La relación entre lo escrito y el lenguaje se sostiene, en Lacan, sobre una preexistencia. Desde los primeros momentos de su enseñanza, el lenguaje se presenta como un campo previo al sujeto —un “tesoro del significante” en el cual éste se inscribe—, y aunque posteriormente reformula este punto, especialmente a través de la noción de lalengua (LaLangue), esa preexistencia nunca es abandonada, sino desplazada. En lalengua, Lacan acentúa el goce sonoro y material de la palabra, el costado opaco y contingente del lenguaje, allí donde la estructura simbólica deja ver sus bordes reales.
Ahora bien, si el lenguaje produce efectos, éstos no se reducen al efecto de sentido que la palabra vehiculiza. Lacan señala otra dimensión: la del escrito como efecto. Allí donde la palabra produce sentido, lo escrito produce marca.
El
“efecto palabrero” —como lo llama Lacan— se traduce en la precipitación de significancia, en la ilusión de un sentido que emerge de la articulación significante. Pero ese mismo proceso tiene un reverso, una dimensión que no depende de la semántica sino de la huella misma que el significante deja. Es lo que nombra como
“acuse de recibo”, una inscripción que
simboliza sin significar, un acto de registro independiente de cualquier valor de verdad o interpretación.
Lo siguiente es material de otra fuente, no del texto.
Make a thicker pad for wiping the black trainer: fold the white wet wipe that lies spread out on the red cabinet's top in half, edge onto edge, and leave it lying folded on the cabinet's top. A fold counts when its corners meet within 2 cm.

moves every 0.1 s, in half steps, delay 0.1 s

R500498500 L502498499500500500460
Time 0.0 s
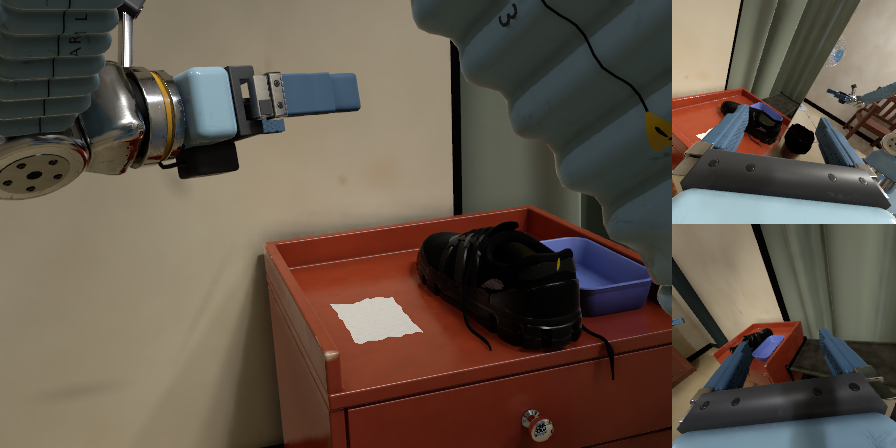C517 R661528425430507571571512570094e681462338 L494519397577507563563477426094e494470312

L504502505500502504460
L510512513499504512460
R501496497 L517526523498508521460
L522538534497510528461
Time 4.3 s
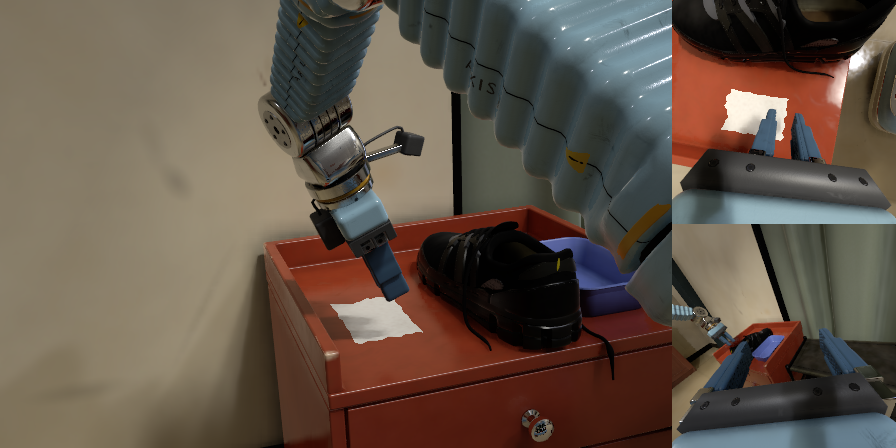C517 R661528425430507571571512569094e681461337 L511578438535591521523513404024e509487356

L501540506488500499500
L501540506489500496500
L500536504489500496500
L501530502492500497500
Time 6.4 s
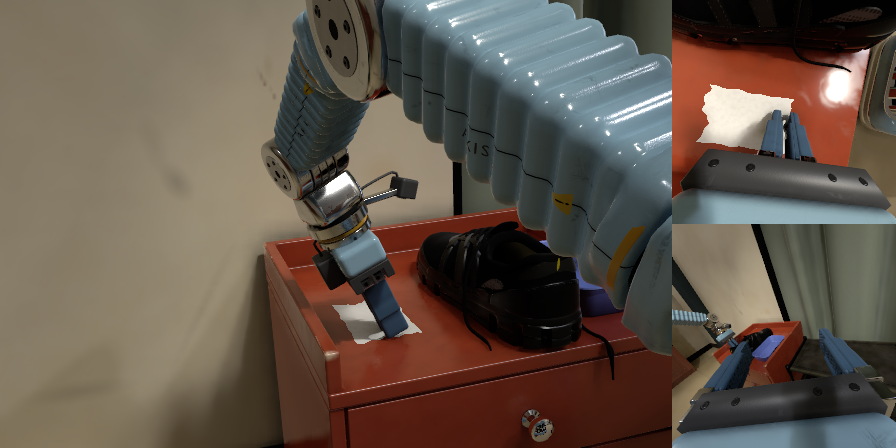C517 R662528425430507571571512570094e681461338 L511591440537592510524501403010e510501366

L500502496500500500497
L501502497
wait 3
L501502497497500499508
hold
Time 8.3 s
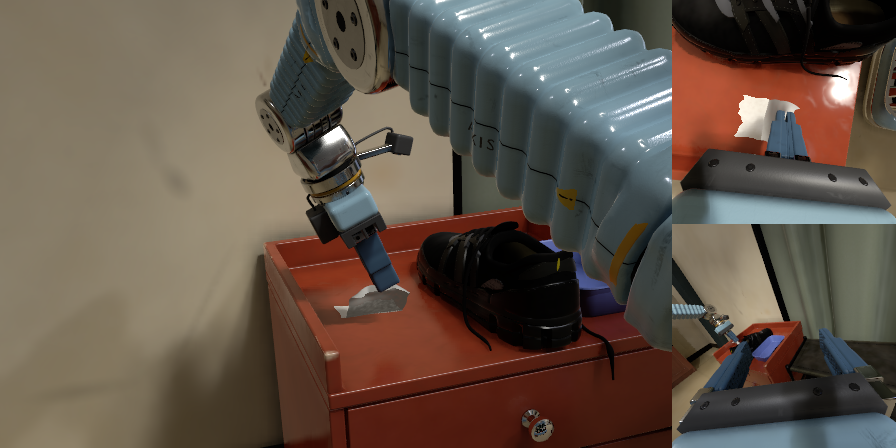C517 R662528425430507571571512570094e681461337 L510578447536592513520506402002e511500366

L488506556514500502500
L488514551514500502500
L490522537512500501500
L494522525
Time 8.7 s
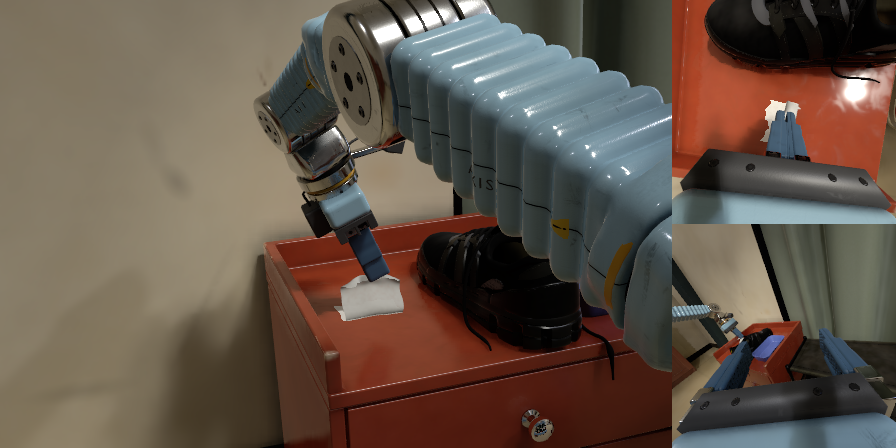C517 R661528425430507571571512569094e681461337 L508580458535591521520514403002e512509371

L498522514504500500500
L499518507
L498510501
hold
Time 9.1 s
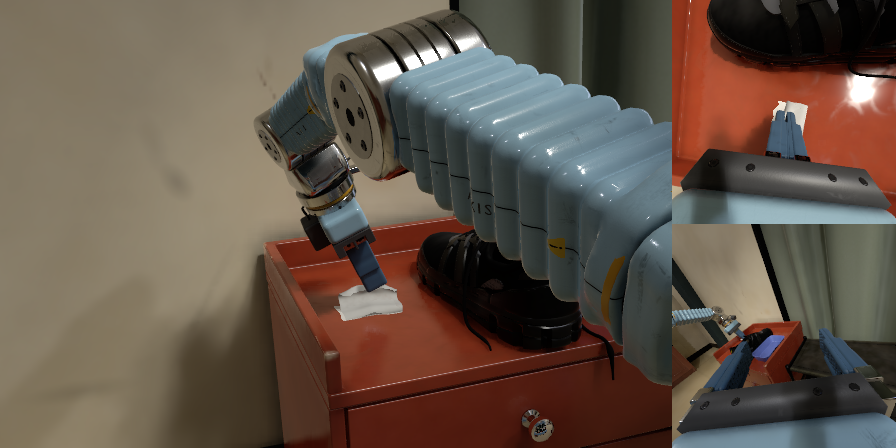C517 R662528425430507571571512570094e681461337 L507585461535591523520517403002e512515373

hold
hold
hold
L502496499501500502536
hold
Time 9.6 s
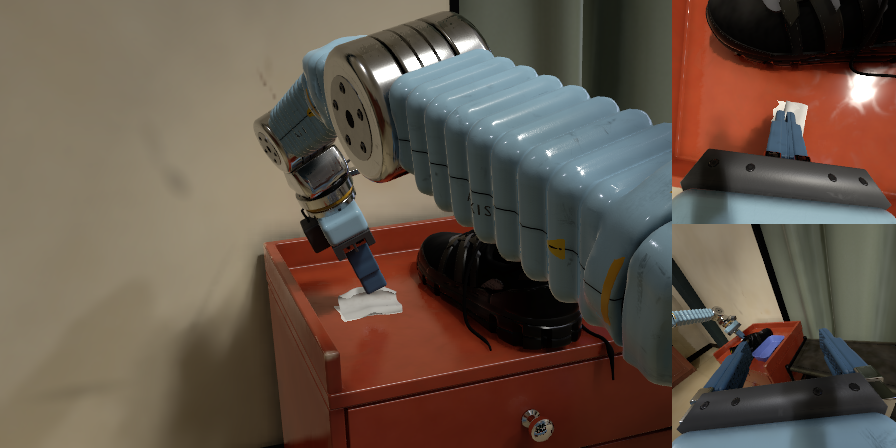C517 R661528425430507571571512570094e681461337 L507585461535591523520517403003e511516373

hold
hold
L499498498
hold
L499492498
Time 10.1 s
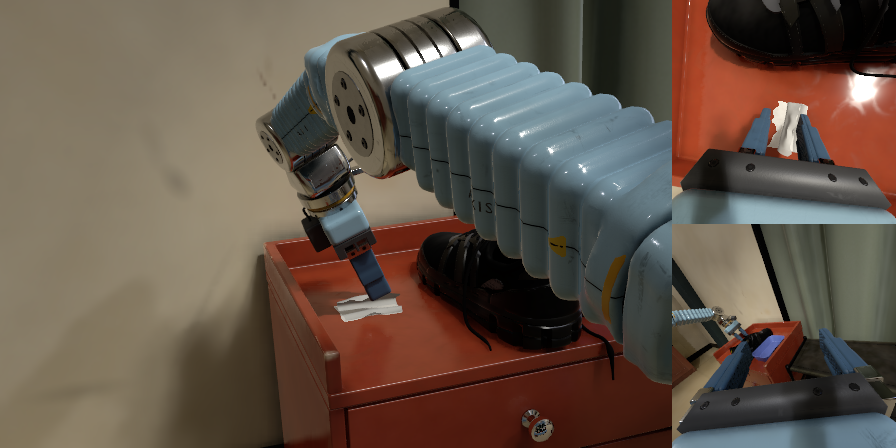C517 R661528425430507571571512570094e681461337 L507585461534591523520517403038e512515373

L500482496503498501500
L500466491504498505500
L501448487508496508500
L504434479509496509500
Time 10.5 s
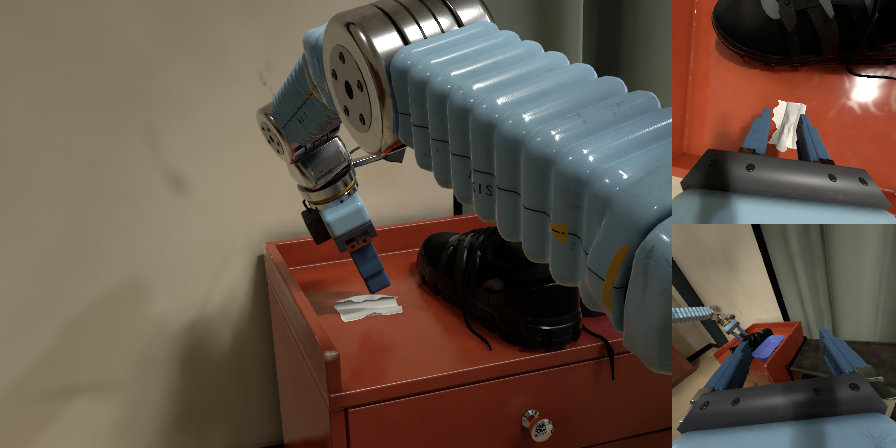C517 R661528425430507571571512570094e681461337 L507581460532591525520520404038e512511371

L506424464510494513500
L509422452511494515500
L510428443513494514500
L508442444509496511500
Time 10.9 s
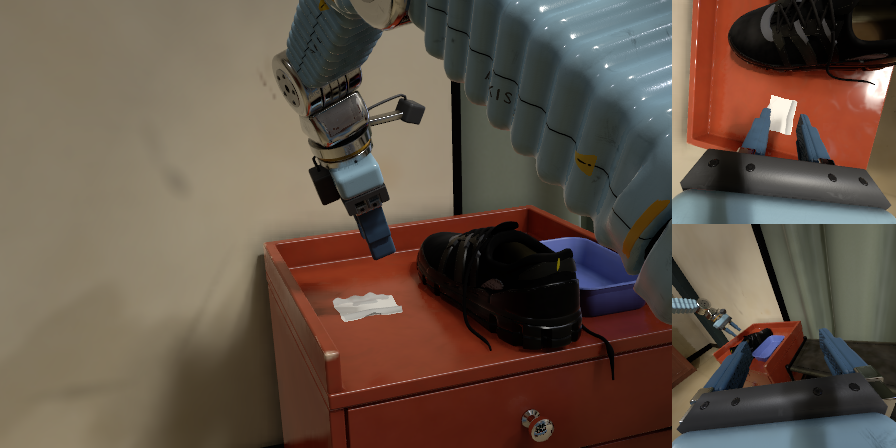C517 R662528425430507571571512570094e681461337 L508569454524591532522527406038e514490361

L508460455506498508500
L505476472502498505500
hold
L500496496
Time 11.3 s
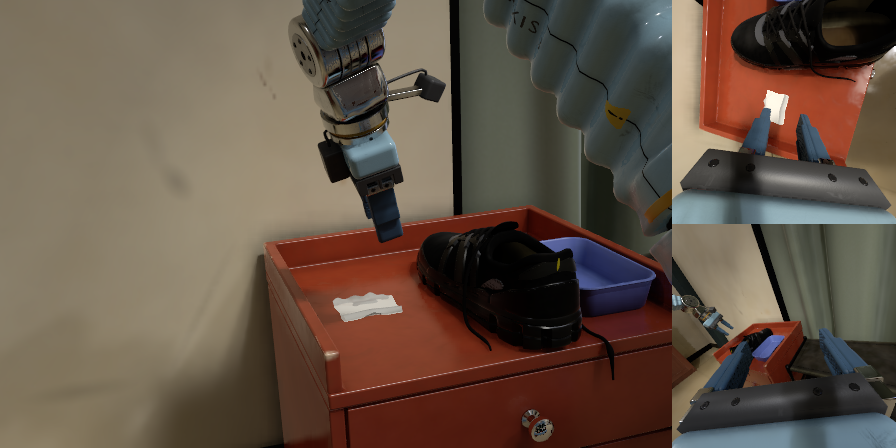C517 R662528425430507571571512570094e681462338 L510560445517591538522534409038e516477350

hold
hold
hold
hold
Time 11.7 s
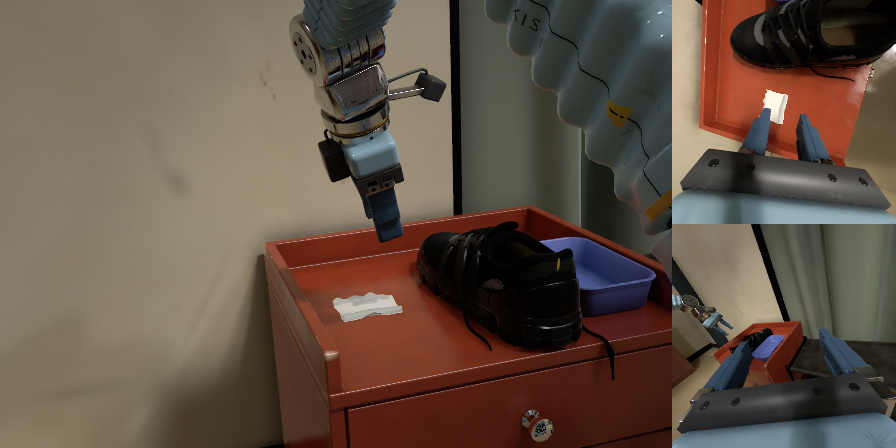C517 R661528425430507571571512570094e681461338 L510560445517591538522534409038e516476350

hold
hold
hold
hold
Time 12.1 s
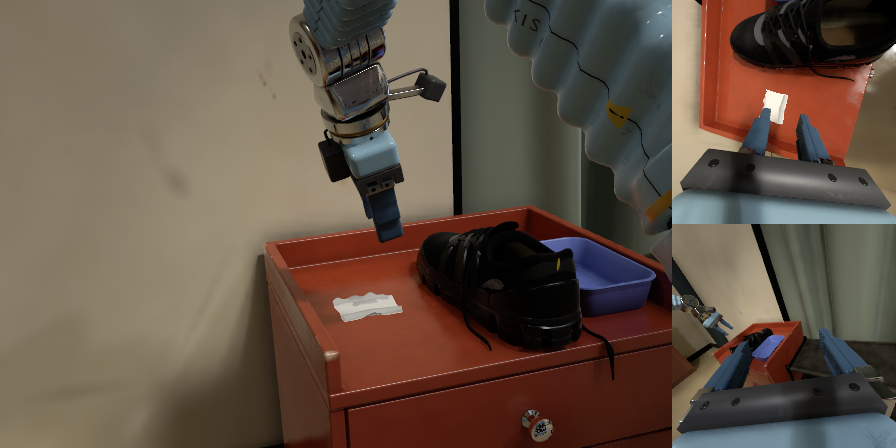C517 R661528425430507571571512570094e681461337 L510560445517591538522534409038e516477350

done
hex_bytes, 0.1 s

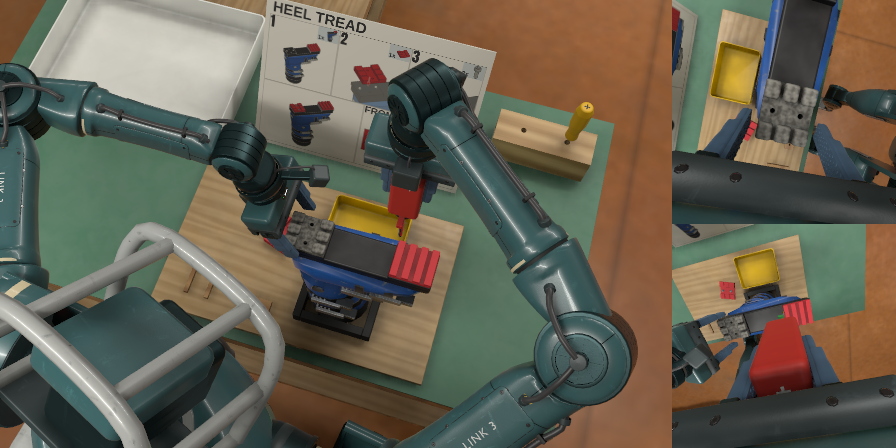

Este desplazamiento es fundamental: si la palabra está ligada a la verdad, lo escrito se orienta hacia lo fuera de sentido. Lacan distingue cuidadosamente entre sin sentido y fuera de sentido: el primero pertenece todavía al campo semántico —una variación interna al sistema del sentido—, mientras que lo fuera de sentido designa aquello que escapa por estructura al campo de la significación, pero que sin embargo exige una escritura que lo borde.
Por eso, lo escrito es segundo respecto de la palabra, no en un orden jerárquico sino de derivación: es lo que precipita del decir, su resto o sedimento formal. Escribir es, en este sentido, un modo de tratar lo que el lenguaje no puede absorber ni traducir.
Allí se entiende su distancia con el positivismo lógico, que pretendía fijar el valor de verdad del discurso según el sentido de sus proposiciones. Para Lacan, ese enfoque desconoce precisamente el núcleo que interesa al psicoanálisis: lo que no se deja atrapar por el sentido, el punto opaco que marca al sujeto en su relación con el lenguaje.
Lo escrito, entonces, no vale por lo que dice, sino por las relaciones que introduce —entre significantes, entre cuerpos, entre goce y verdad—. Es la forma que toma el lenguaje cuando deja de ser comunicación para volverse operación: un trazo que delimita, que fija un borde, que produce estructura.
Así, lo escrito en Lacan no es una representación del mundo, sino una manera de dar lugar a lo que en el lenguaje se resiste a decirse. Escribir, en última instancia, es hacer existir lo fuera de sentido.